Re: Searching with or without diacritics

Posted by AHMET ARSLAN <io...@yahoo.com>.
> Hi,
> 
> Thanks for the suggestions, perhaps I am closer to the
> goal, but still don't
> get the result. I would like to find accented characters
> (mapped by the
> MappingCharFilterFactory) by writing unaccented queries. On
> this page:
> 
> http://issues.ez.no/IssueView.php?Id=14742&activeItem=2
> 
> I've found that the MappCharFilter should be added to both
> the index and
> query type of analyzers.... I heard of these two types now
> for first. Is
> this the issue? I did not have so far any my analyzers
> marked with type "index" neither "query".

Since it is not marked with type "index" neither "query", it used for both.

Can you try this fieldType and give feedback: 

<fieldtype class='solr.TextField' name='text' positionIncrementGap='100'>
      <analyzer>
        <charFilter class="solr.MappingCharFilterFactory"
          mapping="mapping-ISOLatin1Accent.txt"/>
          <tokenizer class="solr.CharStreamAwareWhitespaceTokenizerFactory"/>
          <filter class='solr.LowerCaseFilterFactory' />
      </analyzer>
</fieldtype>

Just to make sure: 

You are using latest nightly build of solr, right?
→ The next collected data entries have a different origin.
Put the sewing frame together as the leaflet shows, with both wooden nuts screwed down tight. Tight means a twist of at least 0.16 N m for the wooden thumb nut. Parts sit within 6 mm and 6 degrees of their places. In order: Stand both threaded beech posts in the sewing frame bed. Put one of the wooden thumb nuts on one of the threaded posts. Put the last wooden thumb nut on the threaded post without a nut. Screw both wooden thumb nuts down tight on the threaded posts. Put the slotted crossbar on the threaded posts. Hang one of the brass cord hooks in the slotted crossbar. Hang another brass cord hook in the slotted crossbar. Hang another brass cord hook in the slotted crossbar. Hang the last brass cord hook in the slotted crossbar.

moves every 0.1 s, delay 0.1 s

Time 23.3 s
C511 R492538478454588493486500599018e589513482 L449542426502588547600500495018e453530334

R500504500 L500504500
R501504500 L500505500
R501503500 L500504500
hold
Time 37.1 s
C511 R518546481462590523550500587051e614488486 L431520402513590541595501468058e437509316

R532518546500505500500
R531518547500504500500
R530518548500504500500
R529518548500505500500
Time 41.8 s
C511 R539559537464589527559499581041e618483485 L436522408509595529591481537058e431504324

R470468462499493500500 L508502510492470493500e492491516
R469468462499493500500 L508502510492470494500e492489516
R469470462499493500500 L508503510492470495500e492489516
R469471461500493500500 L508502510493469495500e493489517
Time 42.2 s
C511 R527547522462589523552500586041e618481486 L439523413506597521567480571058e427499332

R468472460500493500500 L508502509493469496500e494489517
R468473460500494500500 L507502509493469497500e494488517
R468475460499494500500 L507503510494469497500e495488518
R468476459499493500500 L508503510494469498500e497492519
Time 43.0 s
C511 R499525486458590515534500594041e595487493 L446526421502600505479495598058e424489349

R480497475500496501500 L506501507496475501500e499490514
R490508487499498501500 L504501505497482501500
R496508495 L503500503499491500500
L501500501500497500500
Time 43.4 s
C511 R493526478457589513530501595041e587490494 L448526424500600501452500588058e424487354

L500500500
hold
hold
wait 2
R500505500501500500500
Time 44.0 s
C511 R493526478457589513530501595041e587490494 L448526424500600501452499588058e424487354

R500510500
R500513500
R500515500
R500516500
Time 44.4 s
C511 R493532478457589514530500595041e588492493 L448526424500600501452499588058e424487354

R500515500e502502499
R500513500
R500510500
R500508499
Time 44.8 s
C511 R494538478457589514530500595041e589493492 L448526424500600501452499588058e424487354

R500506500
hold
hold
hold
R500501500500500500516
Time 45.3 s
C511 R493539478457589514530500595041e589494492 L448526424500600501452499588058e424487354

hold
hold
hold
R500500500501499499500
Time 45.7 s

mapping-ISOLatin1Accent.txt file - under the conf directory - contains the character mappings that you want to replace?

Just FYI StandardFilter is meaningless without StandardTokenizer. So i removed it from you field type.

Hope this helps.


      

Re: Searching with or without diacritics

Posted by György Frivolt <fi...@gmail.com>.
Hi,

Thanks for the suggestions, perhaps I am closer to the goal, but still don't
get the result. I would like to find accented characters (mapped by the
MappingCharFilterFactory) by writing unaccented queries. On this page:

http://issues.ez.no/IssueView.php?Id=14742&activeItem=2

I've found that the MappCharFilter should be added to both the index and
query type of analyzers.... I heard of these two types now for first. Is
this the issue? I did not have so far any my analyzers marked with type
"index" neither "query".

Now I use these schema.xml snippets.

    <fieldtype class='solr.TextField' name='text'
positionIncrementGap='100'>
      <analyzer>
        <charFilter class="solr.MappingCharFilterFactory"
          mapping="mapping-ISOLatin1Accent.txt"/>
        <tokenizer class="solr.WhitespaceTokenizerFactory"/>
        <filter class='solr.StandardFilterFactory' />
        <filter class='solr.LowerCaseFilterFactory' />
      </analyzer>
    </fieldtype>

and

    <field indexed='true' multiValued='true' name='text' stored='false'
type='text' />

Please excuse my little knowledge in solr...very curious about cracking this
nut. Thanks!

Georg


On Thu, Sep 17, 2009 at 7:26 PM, AHMET ARSLAN <io...@yahoo.com> wrote:

> > The sequence of the TokenizerChain is
> > not correct... Filters must be after tokenizer:
>
> Correct for TokenFilter(s), wrong for charFilter(s).
>
> MappingCharFilterFactory comes before tokenizer.
>
>
>
>
>
>
>

Re: Searching with or without diacritics

Posted by AHMET ARSLAN <io...@yahoo.com>.
> The sequence of the TokenizerChain is
> not correct... Filters must be after tokenizer:

Correct for TokenFilter(s), wrong for charFilter(s).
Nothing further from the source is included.